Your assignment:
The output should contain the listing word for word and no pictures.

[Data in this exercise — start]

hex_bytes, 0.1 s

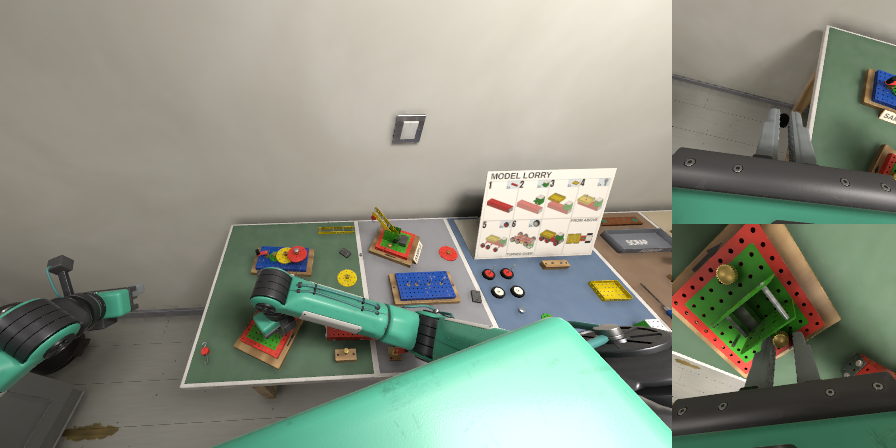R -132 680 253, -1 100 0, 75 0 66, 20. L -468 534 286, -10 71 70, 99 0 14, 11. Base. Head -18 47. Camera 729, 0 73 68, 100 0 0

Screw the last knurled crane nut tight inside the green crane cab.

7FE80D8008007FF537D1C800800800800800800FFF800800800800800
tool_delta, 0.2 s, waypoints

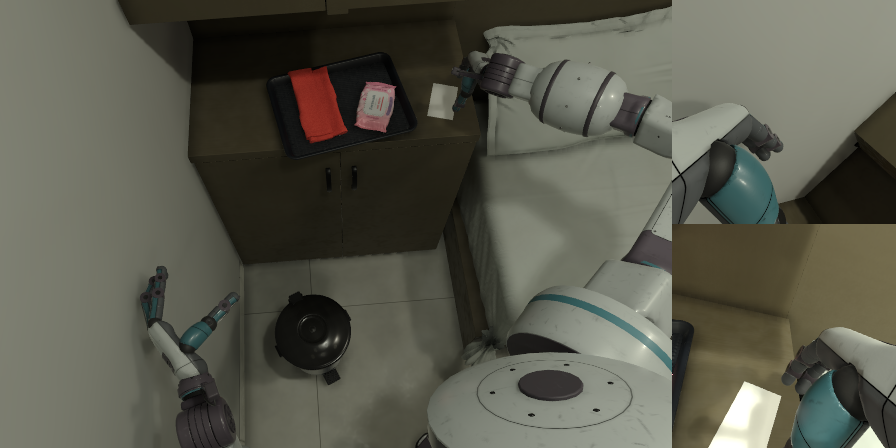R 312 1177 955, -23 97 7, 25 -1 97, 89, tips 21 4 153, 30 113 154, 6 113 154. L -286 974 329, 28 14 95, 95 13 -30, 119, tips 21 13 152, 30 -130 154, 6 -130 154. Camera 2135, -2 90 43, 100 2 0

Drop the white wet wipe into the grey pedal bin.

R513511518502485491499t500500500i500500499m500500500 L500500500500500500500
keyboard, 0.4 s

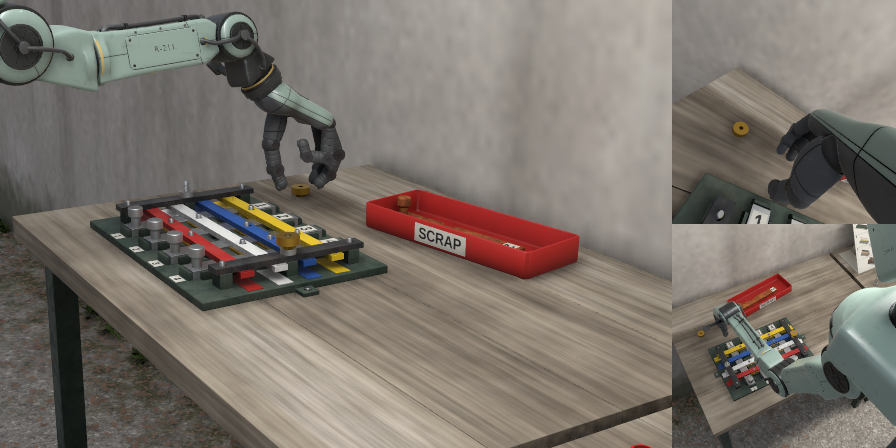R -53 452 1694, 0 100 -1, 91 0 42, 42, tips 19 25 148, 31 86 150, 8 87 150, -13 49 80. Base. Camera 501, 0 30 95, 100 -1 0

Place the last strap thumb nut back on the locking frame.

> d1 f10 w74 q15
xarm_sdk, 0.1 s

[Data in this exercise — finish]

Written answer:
hex_bytes, 0.1 s

R -132 680 253, -1 100 0, 75 0 66, 20. L -468 534 286, -10 71 70, 99 0 14, 11. Base. Head -18 47. Camera 729, 0 73 68, 100 0 0

Screw the last knurled crane nut tight inside the green crane cab.

7FE80D8008007FF537D1C800800800800800800FFF800800800800800
tool_delta, 0.2 s, waypoints

R 312 1177 955, -23 97 7, 25 -1 97, 89, tips 21 4 153, 30 113 154, 6 113 154. L -286 974 329, 28 14 95, 95 13 -30, 119, tips 21 13 152, 30 -130 154, 6 -130 154. Camera 2135, -2 90 43, 100 2 0

Drop the white wet wipe into the grey pedal bin.

R513511518502485491499t500500500i500500499m500500500 L500500500500500500500
keyboard, 0.4 s

R -53 452 1694, 0 100 -1, 91 0 42, 42, tips 19 25 148, 31 86 150, 8 87 150, -13 49 80. Base. Camera 501, 0 30 95, 100 -1 0

Place the last strap thumb nut back on the locking frame.

> d1 f10 w74 q15
xarm_sdk, 0.1 s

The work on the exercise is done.